The bad news. As you know, times are tight everywhere and even this showing of support isn’t the easiest thing to get in a world of competing resource requests. We aren’t a big group. Furthermore for exactly the reasons you guys laid out, that Sun’s primary vision and only revenue source in all this is on the server side, means ever justifying a big client-tech group is going to be
very difficult.
Thats why we did it this way and why we need you. If we all pull together this train is going uphill. If not, it won’t.
Finally we purposefully have NOT laid out a very detailed roadmap yet because we need to be smart and address the needs of our developers not some roadmap made in a vaccuum. There were a handful of technologies we knew were basic and needed. We did our best to deliver those in JOAL/JOGL/JInput. Beyond that we need the help of the game industry, which includes all of you, to understand where we can best focus next.
Again as one of you pointed out we are small and have to make up in nimbleness what we don’t have in brute force.
Given that, as we make plans, we’ll do our best to keep you as informed and invovled as we can.
(2) On JOGL and LWJGL
First off, let me tell you that LWJGL has been extremely important. The fact that you guys went out and did something yourselves was proof of a need that management couldn’t dismiss or ignore. You did some far ranging and critical stuff in LWJGL that served as proof of concepts and helps us illustrated why some heretical ideas are nontheless vitally good ones. (ex. breaking the hard tie btw AWT and the 3D render library.)
Secondly, I’d like you to know that the decision to use JOGL wasn’t taken lightly nor did we set out to develop in direct competition to LWJGL at Sun. Like LWJGL, JOGL began as someoens pet off-time project. When we realized we woudl have the resources to back a solution for OGL bindings, we considered all our available options carefully. In the end JOGL won because of two primary reasons:
(1) JOGL is actually auto-generated for the msot part from the C bindings for OGL using a tool that JOGL’s original authors wrote.
As such it was the most up to date and complete binding we could find today and is likely to b e the easiest for us to keep up to date as OGL continues to evolve. This was a critical issue for a small group with limited engineering resources and a lot to do.
(2) LWJGL chose simplicity over security in a few key areas. A piece of unknown code calling LWJGL can get access to memory pointers and thus malicously attack or infect the host machine.
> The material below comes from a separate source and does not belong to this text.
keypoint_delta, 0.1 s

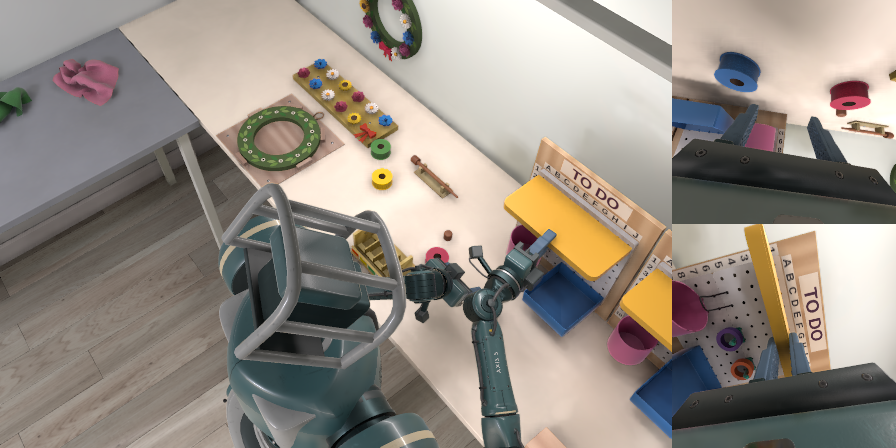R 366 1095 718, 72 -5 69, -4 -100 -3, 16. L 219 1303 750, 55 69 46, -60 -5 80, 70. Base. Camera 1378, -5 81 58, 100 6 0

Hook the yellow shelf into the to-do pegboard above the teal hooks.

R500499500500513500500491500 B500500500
This isn’t an issue for closed games, particularly if they use sealed packages, but it was an issue for the larger set of applications we hope to enable, some of whom might dynamically load code from updates or even users.
These are the same reasons (along with general naming similarity with JOGL) why, in the end, we chose to use the same tools to generate JOAL.
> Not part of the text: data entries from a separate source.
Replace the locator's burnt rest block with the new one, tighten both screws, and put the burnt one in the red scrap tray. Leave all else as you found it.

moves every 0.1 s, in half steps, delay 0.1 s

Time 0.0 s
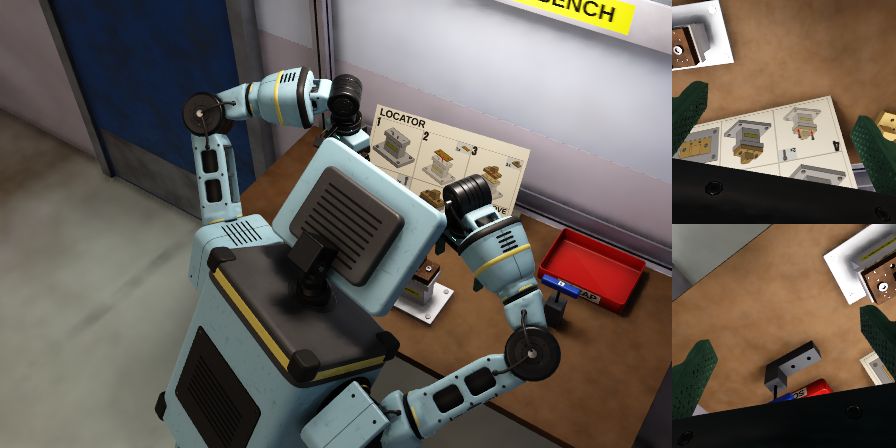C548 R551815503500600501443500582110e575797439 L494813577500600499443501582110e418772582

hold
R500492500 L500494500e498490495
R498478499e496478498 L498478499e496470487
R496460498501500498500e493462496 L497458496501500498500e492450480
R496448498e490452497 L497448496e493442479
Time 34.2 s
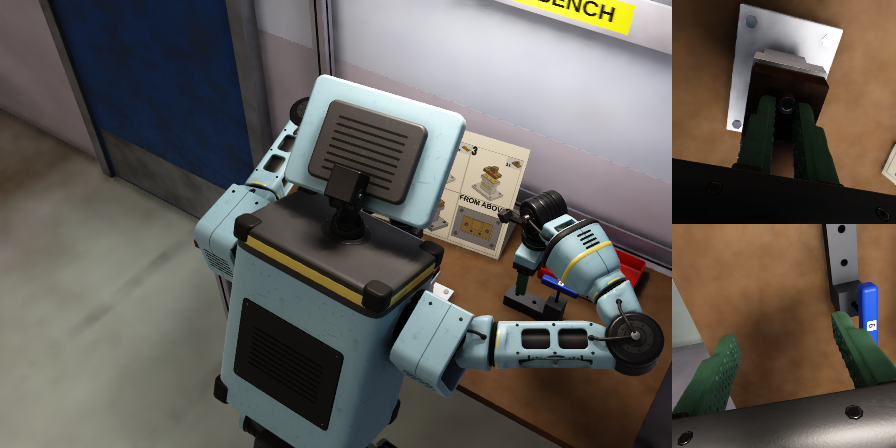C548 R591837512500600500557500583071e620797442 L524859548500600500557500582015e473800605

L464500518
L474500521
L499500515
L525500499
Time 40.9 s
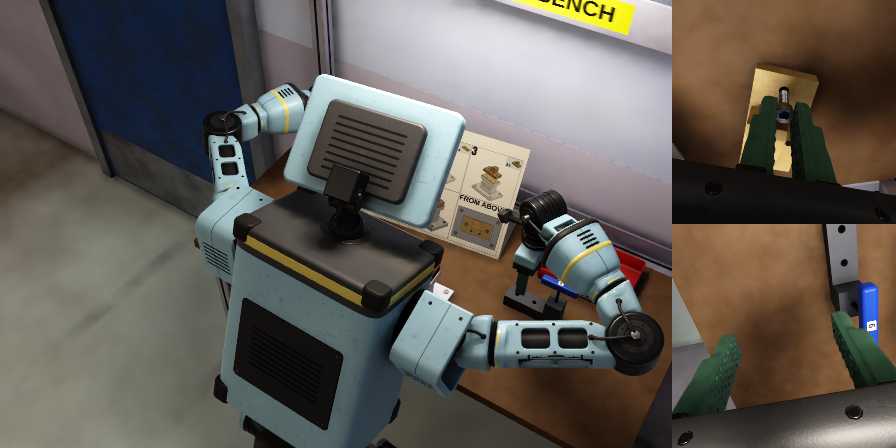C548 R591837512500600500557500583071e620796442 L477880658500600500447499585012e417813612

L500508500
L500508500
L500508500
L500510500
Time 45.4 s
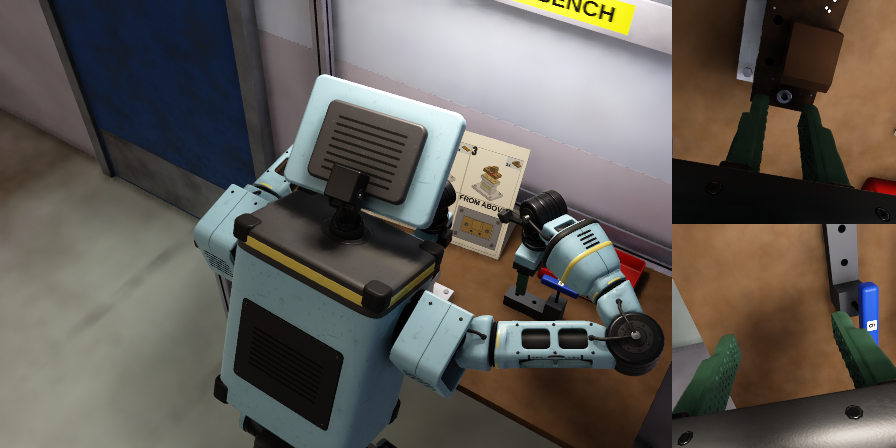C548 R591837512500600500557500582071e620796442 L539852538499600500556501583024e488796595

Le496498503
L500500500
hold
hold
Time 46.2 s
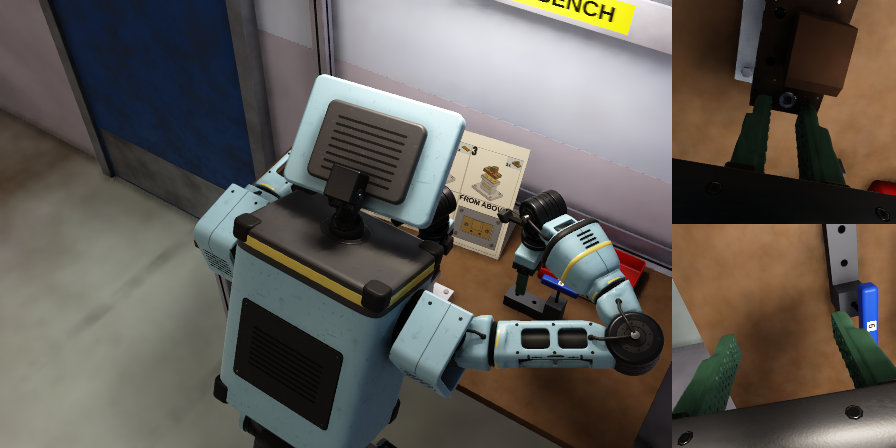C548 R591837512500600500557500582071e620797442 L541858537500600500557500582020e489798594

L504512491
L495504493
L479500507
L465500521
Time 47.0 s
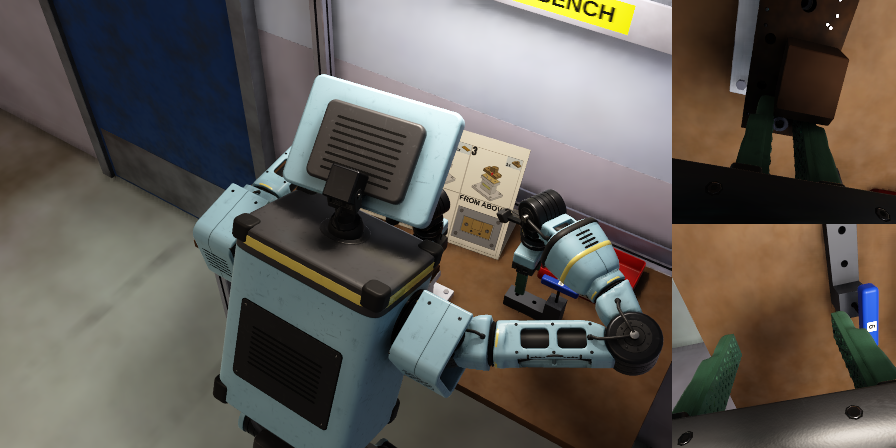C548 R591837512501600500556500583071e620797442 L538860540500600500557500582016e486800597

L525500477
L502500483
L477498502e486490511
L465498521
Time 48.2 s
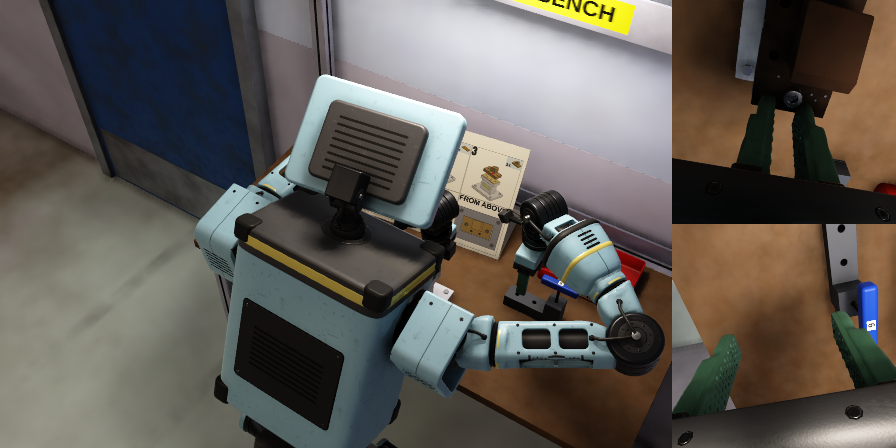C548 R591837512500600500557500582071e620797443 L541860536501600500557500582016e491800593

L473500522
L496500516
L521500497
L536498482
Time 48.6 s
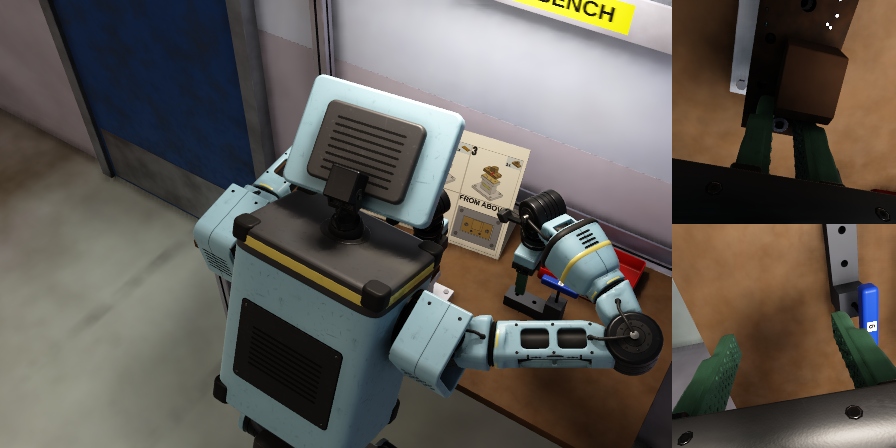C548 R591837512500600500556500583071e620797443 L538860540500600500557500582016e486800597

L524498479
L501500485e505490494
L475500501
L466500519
Trust me when I say none of us in the Game Technology Group want to do any more work then we have to on this stuff, but we ALSO wanted to deliver the best technologies we could without prejudice or emtional attachment. Thats been our goal, I hope we attain it. In the end, while we appreciate your input tremendously it leads directly to decisions we have to make and live with.
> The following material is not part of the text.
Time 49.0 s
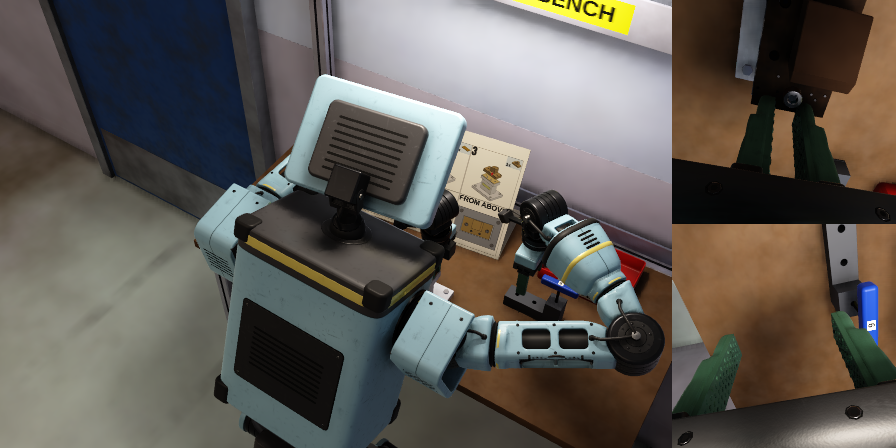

LWJGL stil leads the way in some important places, such as the aforementioned non-AWT dependance. If you guys continue to build on it and illustrate other great ideas like that, you can only help us. Similarly if you want to build ontop of JOGL we can use that help too.
<< soap box on >>
But this isn’t “Sun v. LWJGL” and I refuse to see it that way. Its us in the GTG just trying to do our best to support the whole game industry as best we can. We spent all E3 talking to commercial developers and getting their input, too. We will continue to plumb them and you for your advice and help. You may not like all of our decisions, it woudl be unreasonable to expect that you would, but in the end I hope we will be a real community that can succeed together in changing the game industry. Neither of us can do it alone.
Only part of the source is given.